A platform that covers most large cities in the US and Europe, it provides a digital experience for tenants who wish to apply for tenancy. Instead of preparing tons of paperwork to prove identity and income, this process can now all be done digitally (including signature) in the comfort of one’s home. This saves time and cost for both landlords and tenants.

2. HousingAnywhere
Website: link
HQ: Netherlands

Predominantly a European operation (however there are a few selected cities in the US), HousingAnywhere markets itself as having a premium pool of prospective tenants. As well as automating the tenancy application and payment process, it taps into a market ill-addressed by many players, namely mid-term renting (i.e. between 1 and 11 months).

3. Nestpick
Website: link
HQ: Germany

Nestpick is a property amalgamation platform that aggregates listings on major property platforms (e.g. Airbnb, Spotahome) and presents users with a uniform view. It has a global reach and directs users to the relevant platform once selected. It does not hold any listing inventories by itself.
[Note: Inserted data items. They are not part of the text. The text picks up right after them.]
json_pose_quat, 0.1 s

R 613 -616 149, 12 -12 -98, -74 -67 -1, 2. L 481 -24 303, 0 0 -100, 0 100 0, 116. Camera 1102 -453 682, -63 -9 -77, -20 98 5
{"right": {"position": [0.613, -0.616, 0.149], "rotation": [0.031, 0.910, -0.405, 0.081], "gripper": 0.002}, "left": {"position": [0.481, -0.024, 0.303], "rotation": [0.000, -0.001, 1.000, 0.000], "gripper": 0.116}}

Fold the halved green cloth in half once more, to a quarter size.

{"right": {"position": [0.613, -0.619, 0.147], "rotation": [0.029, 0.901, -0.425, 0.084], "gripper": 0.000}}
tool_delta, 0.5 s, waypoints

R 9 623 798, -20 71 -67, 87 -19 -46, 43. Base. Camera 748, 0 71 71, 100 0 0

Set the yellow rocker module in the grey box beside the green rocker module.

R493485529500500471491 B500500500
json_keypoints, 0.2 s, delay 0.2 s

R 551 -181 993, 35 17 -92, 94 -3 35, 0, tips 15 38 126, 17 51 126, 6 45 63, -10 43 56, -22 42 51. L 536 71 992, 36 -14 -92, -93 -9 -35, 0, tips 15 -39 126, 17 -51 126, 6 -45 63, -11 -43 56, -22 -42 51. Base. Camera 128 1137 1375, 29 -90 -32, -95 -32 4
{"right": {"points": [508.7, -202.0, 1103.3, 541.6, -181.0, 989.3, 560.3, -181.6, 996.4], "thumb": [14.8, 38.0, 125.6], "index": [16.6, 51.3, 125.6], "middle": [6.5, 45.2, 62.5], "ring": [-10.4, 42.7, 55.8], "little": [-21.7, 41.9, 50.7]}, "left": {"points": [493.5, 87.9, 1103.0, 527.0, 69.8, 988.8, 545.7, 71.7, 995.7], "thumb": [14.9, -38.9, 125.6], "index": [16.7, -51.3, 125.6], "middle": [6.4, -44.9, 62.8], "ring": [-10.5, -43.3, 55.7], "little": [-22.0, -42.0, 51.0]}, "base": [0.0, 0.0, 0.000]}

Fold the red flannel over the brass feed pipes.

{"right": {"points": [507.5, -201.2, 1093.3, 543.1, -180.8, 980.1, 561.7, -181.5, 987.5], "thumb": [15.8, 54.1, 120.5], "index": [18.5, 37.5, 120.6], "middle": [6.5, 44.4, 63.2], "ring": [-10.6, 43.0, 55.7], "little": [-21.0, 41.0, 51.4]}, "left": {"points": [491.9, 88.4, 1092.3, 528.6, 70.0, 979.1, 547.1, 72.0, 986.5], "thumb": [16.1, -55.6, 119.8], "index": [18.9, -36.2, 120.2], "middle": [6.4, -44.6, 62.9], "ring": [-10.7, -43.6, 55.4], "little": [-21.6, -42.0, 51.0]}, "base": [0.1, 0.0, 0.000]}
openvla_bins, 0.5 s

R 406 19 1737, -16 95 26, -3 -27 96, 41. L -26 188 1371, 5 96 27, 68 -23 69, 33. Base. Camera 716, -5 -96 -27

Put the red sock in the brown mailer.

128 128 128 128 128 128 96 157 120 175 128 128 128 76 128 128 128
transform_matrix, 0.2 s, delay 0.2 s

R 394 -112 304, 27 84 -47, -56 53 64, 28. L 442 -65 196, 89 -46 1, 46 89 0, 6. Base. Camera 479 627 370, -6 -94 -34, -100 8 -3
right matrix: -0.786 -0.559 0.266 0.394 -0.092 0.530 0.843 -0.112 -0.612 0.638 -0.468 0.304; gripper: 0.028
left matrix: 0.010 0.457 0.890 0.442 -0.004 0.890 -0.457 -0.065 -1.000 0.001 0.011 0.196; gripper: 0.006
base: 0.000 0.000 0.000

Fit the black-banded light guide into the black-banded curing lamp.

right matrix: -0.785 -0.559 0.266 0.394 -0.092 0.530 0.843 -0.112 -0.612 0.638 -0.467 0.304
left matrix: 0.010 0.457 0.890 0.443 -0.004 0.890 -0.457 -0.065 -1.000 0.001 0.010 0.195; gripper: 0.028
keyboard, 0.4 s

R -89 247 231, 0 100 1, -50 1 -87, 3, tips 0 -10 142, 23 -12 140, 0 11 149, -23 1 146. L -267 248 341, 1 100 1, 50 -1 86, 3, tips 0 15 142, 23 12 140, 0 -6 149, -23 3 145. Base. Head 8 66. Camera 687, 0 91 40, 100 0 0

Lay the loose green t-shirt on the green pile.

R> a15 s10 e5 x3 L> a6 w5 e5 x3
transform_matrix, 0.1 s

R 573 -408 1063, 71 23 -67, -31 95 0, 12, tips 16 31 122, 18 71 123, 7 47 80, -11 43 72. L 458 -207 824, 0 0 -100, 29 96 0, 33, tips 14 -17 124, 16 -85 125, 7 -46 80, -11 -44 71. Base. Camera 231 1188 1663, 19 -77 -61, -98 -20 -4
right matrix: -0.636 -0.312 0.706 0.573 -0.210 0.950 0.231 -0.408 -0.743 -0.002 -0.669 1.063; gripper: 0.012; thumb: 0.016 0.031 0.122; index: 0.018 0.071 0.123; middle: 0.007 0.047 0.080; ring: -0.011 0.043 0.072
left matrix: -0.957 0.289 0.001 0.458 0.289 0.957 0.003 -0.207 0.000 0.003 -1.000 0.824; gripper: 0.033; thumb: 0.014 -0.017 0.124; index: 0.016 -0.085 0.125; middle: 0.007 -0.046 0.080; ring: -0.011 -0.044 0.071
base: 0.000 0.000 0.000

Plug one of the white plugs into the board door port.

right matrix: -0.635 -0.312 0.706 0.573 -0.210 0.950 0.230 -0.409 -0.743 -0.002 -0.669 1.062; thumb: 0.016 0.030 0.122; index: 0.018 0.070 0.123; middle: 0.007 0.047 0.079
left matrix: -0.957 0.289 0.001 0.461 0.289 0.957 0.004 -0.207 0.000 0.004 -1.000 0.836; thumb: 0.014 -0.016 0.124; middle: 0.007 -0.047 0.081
The narrow opportunity window

Unbundling is a natural course of action as a company expands and the industry mature. It is perhaps ironic that Airbnb itself started off as a result of unbundling and now it is subject to the same onslaught from challengers in areas it neglected. Consequently, smart investors are always on the lookout for assets that have proven profitability and delivers excellent ROI, as well as being future proof. The challenge is to enter the market just at the right time - when you already can recognize the future market-makers, but before it appears on the radar of big venture firms and spoiled with cheap money. In a world where the cash is trash, entering the market before it’s too late becomes harder and harder.